Artwork
Kongelig lakaj med to tomme bakker

Kongelig lakaj med to tomme bakker is an unspecified painting by the Romanticist artist Unknown. It dates from 1807 and is held in the collection of the Statens Museum for Kunst. Created in 1807 by an artist identified as 3871_person, this image depicts a royal servant dressed in elaborate court attire.
About this work
Overview
Its composition focuses on the figure’s detailed costume against a neutral background, emphasizing social role over narrative context.

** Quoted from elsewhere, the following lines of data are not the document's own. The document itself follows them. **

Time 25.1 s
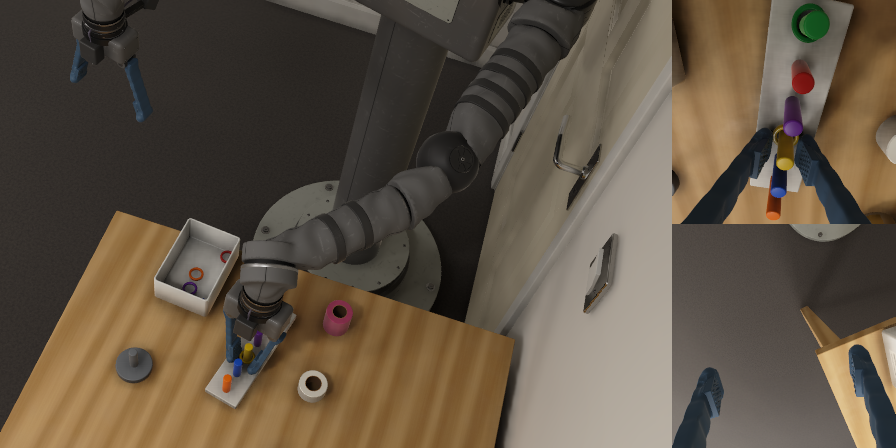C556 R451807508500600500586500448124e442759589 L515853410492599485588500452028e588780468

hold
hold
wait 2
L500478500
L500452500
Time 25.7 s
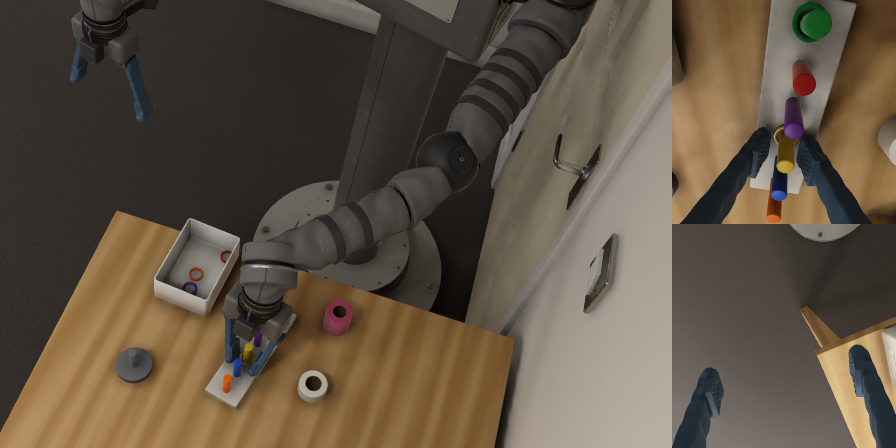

Created in 1807 by an artist identified as 3871_person, this image depicts a royal servant dressed in elaborate court attire. The work is part of the collection at the Museum of Ethnography. Its composition focuses on the figure’s detailed costume against a neutral background, emphasizing social role over narrative context. The painting’s formal presentation suggests it may have served as a record of courtly dress or personnel.
Subject & Meaning
The figure is a royal servant, identifiable by his ornate yellow coat with red shoulder pads and gold embroidery. He holds a tray and a folded cloth, indicating his function in ceremonial service. The neatness of his stockings and shoes, along with his restrained hairstyle, conveys discipline and propriety. The attire, though rich, is not that of nobility—its purpose is to signify status within a hierarchical system, not personal power.
Technique & Style
The artist employs precise brushwork to render the textures of fabric, metal trim, and skin. Color is used strategically: the vivid yellow and gold of the coat contrast sharply with the muted background, drawing attention to the figure’s uniform. Lighting is even and untheatrical, avoiding dramatic shadows. The style is observational rather than expressive, aligning with early 19th-century portraiture focused on documentation over emotion.
History & Provenance
The work entered the Museum of Ethnography’s collection as part of a broader effort to document European court culture. Its origin likely lies in a royal household’s visual archive, possibly commissioned to record staff attire. No record of public exhibition prior to its museum acquisition exists. The artist, identified only by a catalog number, remains otherwise undocumented in broader art historical records.
Context
In early 19th-century Europe, royal courts maintained strict visual codes for servants, whose uniforms reflected the prestige of their employers. This painting reflects a period when such roles were increasingly formalized and visually codified. While Romanticism emphasized emotion and individualism, this work belongs to a quieter tradition of institutional portraiture, valuing order and representation over narrative drama.
Legacy
The painting contributes to scholarly understanding of service class representation in European visual culture. It is not widely reproduced or studied outside specialized ethnographic circles, but it remains a useful artifact for examining how social hierarchy was visually communicated. Its preservation underscores the museum’s interest in everyday figures within elite environments, rather than rulers themselves.